Nada más tomar tierra, Thiemoko se puso a hacer su trabajo. Y lo hizo bien. Lo primero fue consultar a los jefes dogones de la zona. Éstos, intrigados, aceptaron recibir a «los blancos que buscaban a otro blanco». Ante la complejidad del asunto, decidieron que éste requería ser dilucidado con calma en la Toguna, el lugar donde los dogones intentan solucionar todos sus problemas, acallar todas sus preocupaciones. Los ocho ancianos se vistieron para la «ceremonia» con raídas tú nicas azules y singulares sombreros, e invitaron a entrar a los extranjeros, de forma absolutamente excepcional. Ni ellos, ni las mujeres o los niños podían hacerlo. Allí dentro, entre máscaras que representaban diferentes animales, los viejos se colocaron formando una media luna y escucharon con gran atención la historia que contaban los dos jóvenes blancos. Sus dos acompañantes negros sirvieron de intérpretes. Pasaron muchas horas sentados en la toguna, bajo un techado ancho y abierto, excesivamente bajo para poder levantarse y ponerse en pie. La techumbre se apoyaba sobre ocho gruesas columnas de madera tallada. Una por cada uno de sus ancestros fundadores, nos explicó Thiemoko, sus ocho antepasados, la serpiente, el lagarto, la tortuga, el escorpión, la rana, el caimán, la hiena y el conejo.

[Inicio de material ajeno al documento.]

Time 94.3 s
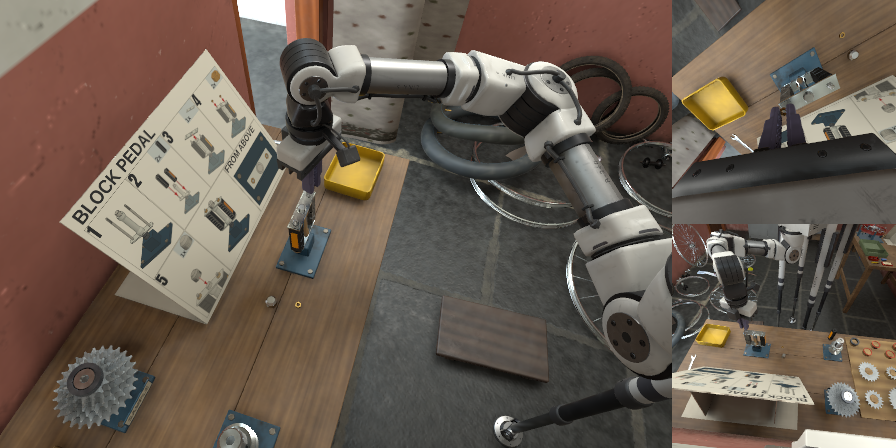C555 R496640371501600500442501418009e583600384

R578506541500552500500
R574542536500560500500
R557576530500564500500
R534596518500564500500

Gran parte del país dogón crece como hiedra aferrándose a las paredes de la falla. Casas y graneros de barro se alzan colgando literalmente de los acantilados. Cerca de una de sus cuevas sagradas, casi en el borde del precipicio, se celebró la larga reunión de la toguna. La rara solemnidad de la situación, las magníficas vistas desde ese extraño balcón al infinito, embriagaron a los invitados. Allí pasaron muchas horas explicando a sus anfitriones los verdaderos significados de su visita, de sus propósitos. Después de escuchar en completo silencio, los ancianos reflexionaron y hablaron. Sabían de la existencia de Dimoune Baobab y de su árbol, el mayor del universo, sentenciaron. Para mayor alegría, les aseguraron que sabrían llevarles hasta la zona donde arraigaba el gigante. A los dogones les fascinó conocer los detalles de la historia de Luis, les gustó cómo sonaba su verdadero nombre. «Uisss», lo pronunciaban ellos en su acento. Entendieron la inquietud de los visitantes y decidieron ayudarles. Al día siguiente, dos guías les acompañarían hasta la aldea de Niminiama. El baobab no quedaba muy lejos de allí. Adrián y Thiemoko decidieron viajar por tierra, en la camioneta, junto a los batidores dogón. Daniel y Kananga buscarían desde el aire, e intentarían aterrizar lo más cerca posible de la aldea o del árbol si es que lo avistaban. Intentarían avisarles en caso de hacerlo, por radio o sobrevolando el coche en círculos.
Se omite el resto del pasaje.